All major studies and reports on the sustainability of digital resources point to a multitude of barriers that can be clustered into four factors:
Economic: Who owns the problem, and who benefits from the solutions? Who pays for the services, long-term preservation, development, and curation? From the [BRTF]: While there is “general agreement that digital information is fundamental to the conduct of modern research, education, business, commerce, and government,” there is “no general agreement, however, about who is responsible and who should pay for the access to, and preservation of, valuable present and future digital information.”
Technical: Simple services are needed, but they are not simple to build, implement, integrate and support in our complex environment. Successful structures that can support digital scholarship must account for user needs, emerging technologies/file formats, adverse working contexts (fieldwork, offline, multi-platform), and should be supported at the enterprise scale. Commercial/proprietary offerings can provide a lot of functionality out of the box, but with potentially high licensing costs. Open source solutions are prevalent and freely available, but often require significant financial, development and support investment.
Political/Organizational: We think the Media Vault Program community approach to making research data safe and easy to share puts a spotlight on both the urgency of the problem, and the challenges that must be overcome structurally in order to make progress on solutions. For example, there are good reasons for the various service provider organizations to innovate on their own, but there is much to gain from working together on common goals and milestones. In fact, where communities have succeeded in softening the boundaries between content producers and consumers, supporters and beneficiaries, significant successes have been achieved. Conversely, where misalignment around roles, goals and responsibilities persist, so do the barriers to sustainable stewardship.

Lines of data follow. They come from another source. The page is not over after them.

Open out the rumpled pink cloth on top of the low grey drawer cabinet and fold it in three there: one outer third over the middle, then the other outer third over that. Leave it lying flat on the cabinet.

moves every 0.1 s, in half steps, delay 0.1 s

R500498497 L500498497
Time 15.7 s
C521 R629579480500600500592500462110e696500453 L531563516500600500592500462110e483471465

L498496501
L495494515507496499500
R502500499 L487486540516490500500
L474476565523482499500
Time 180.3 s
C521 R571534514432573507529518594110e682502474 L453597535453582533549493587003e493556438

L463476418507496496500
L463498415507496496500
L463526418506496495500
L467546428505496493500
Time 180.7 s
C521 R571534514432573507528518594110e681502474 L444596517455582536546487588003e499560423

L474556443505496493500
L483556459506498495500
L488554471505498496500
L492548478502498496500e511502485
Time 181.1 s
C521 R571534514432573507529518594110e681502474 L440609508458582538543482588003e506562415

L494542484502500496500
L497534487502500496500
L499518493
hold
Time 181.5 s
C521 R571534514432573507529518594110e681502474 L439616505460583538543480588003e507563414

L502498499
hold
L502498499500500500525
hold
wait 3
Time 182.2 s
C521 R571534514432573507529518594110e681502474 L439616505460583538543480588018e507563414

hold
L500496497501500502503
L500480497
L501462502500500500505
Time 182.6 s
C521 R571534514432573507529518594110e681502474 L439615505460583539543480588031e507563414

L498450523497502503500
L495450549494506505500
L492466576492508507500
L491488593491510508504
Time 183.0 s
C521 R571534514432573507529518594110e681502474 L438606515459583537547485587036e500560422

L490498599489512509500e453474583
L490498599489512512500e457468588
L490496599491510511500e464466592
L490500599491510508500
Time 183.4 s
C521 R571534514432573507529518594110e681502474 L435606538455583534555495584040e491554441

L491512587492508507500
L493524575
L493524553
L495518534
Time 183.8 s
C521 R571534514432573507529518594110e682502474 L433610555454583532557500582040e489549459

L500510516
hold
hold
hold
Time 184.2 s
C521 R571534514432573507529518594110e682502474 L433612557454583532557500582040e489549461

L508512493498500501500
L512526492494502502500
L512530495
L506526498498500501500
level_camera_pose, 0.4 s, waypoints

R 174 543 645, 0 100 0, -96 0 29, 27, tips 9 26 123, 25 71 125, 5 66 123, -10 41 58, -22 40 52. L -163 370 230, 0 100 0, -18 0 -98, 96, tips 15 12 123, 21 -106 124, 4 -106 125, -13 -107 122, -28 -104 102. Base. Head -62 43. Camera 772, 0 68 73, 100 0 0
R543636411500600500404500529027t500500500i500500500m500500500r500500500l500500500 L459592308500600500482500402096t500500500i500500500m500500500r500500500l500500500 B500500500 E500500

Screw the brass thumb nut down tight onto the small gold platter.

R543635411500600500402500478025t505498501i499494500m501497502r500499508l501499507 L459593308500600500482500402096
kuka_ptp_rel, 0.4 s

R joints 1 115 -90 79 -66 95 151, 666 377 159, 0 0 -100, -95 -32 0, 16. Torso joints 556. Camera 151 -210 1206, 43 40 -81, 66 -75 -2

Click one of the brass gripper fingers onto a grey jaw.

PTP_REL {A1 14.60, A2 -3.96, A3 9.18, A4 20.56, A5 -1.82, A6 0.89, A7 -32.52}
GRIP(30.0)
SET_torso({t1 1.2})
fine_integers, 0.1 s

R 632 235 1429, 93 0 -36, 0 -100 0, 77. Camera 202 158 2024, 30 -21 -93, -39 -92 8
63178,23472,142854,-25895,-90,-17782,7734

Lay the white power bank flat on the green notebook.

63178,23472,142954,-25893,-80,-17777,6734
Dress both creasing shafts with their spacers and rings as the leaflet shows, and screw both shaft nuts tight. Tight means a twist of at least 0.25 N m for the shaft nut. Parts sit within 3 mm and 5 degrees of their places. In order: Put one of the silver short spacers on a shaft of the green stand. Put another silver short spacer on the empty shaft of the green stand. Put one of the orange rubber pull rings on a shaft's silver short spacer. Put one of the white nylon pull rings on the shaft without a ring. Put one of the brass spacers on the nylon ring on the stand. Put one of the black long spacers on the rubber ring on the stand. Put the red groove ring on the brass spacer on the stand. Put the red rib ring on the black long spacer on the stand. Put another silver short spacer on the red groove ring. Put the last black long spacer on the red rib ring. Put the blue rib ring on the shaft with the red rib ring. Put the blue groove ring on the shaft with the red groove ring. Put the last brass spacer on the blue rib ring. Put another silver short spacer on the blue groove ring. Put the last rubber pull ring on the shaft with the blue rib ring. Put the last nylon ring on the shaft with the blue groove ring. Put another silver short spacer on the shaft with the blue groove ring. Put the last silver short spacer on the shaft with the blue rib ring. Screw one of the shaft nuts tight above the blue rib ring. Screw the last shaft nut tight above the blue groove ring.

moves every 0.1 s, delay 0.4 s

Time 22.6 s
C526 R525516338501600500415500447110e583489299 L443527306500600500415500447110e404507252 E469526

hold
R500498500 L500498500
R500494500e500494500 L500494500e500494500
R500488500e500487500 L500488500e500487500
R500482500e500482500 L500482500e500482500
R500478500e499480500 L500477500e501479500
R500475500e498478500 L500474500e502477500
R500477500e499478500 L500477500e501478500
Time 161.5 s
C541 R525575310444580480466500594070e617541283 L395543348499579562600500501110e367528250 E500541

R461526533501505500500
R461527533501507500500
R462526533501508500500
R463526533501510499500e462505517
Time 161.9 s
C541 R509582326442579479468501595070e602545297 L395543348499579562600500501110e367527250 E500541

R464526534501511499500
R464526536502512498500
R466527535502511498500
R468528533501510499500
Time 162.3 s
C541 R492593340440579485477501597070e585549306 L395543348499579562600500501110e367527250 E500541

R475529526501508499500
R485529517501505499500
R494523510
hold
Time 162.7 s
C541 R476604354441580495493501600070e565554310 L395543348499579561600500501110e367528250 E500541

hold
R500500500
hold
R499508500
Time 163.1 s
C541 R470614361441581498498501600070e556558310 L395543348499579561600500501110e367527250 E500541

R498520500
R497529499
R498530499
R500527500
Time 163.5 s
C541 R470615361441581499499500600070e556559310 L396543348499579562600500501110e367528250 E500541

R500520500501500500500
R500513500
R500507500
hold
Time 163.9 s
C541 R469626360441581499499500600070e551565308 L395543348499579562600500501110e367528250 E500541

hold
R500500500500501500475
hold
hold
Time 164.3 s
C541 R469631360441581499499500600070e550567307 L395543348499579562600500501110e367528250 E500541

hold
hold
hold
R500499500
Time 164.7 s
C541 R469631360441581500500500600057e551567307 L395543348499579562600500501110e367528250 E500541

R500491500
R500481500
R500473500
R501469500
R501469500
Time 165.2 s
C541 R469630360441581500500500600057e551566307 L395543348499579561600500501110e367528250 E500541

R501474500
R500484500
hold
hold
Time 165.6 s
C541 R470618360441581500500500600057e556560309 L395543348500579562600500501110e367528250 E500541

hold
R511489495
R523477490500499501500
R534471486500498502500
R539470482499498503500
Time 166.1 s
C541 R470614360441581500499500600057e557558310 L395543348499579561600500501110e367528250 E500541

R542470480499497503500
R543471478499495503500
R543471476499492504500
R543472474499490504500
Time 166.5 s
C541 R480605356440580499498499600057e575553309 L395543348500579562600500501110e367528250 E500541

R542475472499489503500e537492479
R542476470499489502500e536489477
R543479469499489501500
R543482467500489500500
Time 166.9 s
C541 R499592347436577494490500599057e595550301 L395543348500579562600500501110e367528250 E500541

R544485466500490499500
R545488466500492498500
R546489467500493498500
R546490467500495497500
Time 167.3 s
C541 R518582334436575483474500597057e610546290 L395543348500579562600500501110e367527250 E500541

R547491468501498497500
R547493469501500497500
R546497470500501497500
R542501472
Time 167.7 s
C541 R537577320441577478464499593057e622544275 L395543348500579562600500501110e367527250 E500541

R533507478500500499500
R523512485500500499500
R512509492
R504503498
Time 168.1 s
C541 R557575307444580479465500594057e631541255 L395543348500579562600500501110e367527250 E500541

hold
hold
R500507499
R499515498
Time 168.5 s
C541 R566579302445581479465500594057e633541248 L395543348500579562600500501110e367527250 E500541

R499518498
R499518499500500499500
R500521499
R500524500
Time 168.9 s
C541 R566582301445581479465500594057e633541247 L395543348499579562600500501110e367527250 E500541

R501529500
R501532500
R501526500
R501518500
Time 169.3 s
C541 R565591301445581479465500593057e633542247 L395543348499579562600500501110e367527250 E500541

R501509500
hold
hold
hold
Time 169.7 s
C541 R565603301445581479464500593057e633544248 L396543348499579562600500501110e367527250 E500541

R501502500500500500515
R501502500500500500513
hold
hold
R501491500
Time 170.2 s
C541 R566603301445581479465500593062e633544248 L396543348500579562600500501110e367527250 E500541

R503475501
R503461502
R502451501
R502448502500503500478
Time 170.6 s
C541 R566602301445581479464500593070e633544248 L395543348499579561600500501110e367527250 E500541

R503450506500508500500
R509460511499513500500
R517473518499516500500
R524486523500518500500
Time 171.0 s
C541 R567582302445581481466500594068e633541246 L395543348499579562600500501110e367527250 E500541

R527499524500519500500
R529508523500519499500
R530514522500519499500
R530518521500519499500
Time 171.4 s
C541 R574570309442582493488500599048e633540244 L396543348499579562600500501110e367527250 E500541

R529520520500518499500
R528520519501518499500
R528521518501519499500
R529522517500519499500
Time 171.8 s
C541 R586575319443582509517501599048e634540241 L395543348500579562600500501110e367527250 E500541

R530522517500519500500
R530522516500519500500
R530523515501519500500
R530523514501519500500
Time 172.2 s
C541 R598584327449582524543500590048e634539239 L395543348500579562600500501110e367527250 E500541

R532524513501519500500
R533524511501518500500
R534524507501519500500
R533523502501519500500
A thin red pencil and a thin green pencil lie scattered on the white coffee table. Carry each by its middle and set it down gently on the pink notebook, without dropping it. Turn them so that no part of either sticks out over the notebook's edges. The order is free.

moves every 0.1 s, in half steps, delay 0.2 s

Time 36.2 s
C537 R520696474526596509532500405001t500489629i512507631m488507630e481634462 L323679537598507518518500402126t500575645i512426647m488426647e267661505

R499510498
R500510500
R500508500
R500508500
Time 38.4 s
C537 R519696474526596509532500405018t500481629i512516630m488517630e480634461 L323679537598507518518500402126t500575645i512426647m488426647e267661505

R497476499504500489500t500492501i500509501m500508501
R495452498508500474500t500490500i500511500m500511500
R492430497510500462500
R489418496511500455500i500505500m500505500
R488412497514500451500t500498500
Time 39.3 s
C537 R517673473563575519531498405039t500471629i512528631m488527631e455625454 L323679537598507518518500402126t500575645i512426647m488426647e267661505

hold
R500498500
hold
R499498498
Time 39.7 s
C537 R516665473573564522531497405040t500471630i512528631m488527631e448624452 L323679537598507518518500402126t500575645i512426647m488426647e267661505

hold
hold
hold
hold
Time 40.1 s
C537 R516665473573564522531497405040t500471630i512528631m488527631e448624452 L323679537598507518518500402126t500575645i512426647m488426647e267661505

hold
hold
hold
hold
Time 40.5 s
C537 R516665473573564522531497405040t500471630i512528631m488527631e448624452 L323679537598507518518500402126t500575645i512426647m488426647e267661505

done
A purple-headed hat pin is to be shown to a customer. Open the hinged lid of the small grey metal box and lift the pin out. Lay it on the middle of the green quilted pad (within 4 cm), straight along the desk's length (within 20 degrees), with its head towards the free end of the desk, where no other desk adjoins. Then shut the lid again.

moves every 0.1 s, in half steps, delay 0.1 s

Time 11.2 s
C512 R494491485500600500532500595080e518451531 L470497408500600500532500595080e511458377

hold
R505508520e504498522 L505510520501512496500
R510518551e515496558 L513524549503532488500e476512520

Social: We live in interesting times, where disruptive technologies such as Facebook and Google are transforming how we communicate culturally, and the prevalence of cheap/stolen media has produced an expectation that things should be always available, conveniently packaged, and free. Where some organizations, such as the Long Now Foundation, are hoping to “provide counterpoint to today’s “faster/cheaper” mind set and promote “slower/better” thinking,” it may be up to those of us who care deeply about the persistence of research data to step up as the seas continue to change.
Sometimes simple is good enough, as is evidenced by many technologies that have solved complex problems adequately. MP3, RSS, PGP, Skype, Twitter, tinyURL, WordPress blogs and gmail. What all of these technologies have in common is that their developers took on a problem and tried to solve an essential part that would have maximal benefits for most, but not all users. If we can devise solutions that will help 80% of our research community, will that be a reasonable and desirable outcome? Will it be a good enough start?
The Media Vault Program represents an opportunity to overcome the barriers to development, adoption and sustainability of services through its community-driven approach. Our community understands the urgency of the problem and faces the challenges posed by these barriers in their everyday work. Furthermore, we foresee that “access to data tomorrow requires decisions concerning preservation today.” Our campus needs a thriving, well-governed, effective program to address what is recognized as one of the “most urgent” and essential problems facing research organizations today.
We believe that in order to make major progress for the community we need three things:
- Program: A supported, sustainable community of participants, providers and sponsors.
- Platform: A next-generation Media Vault platform that is enterprise strength in terms of reliability and scalability.
- Pledge: A statement of support from the campus executive.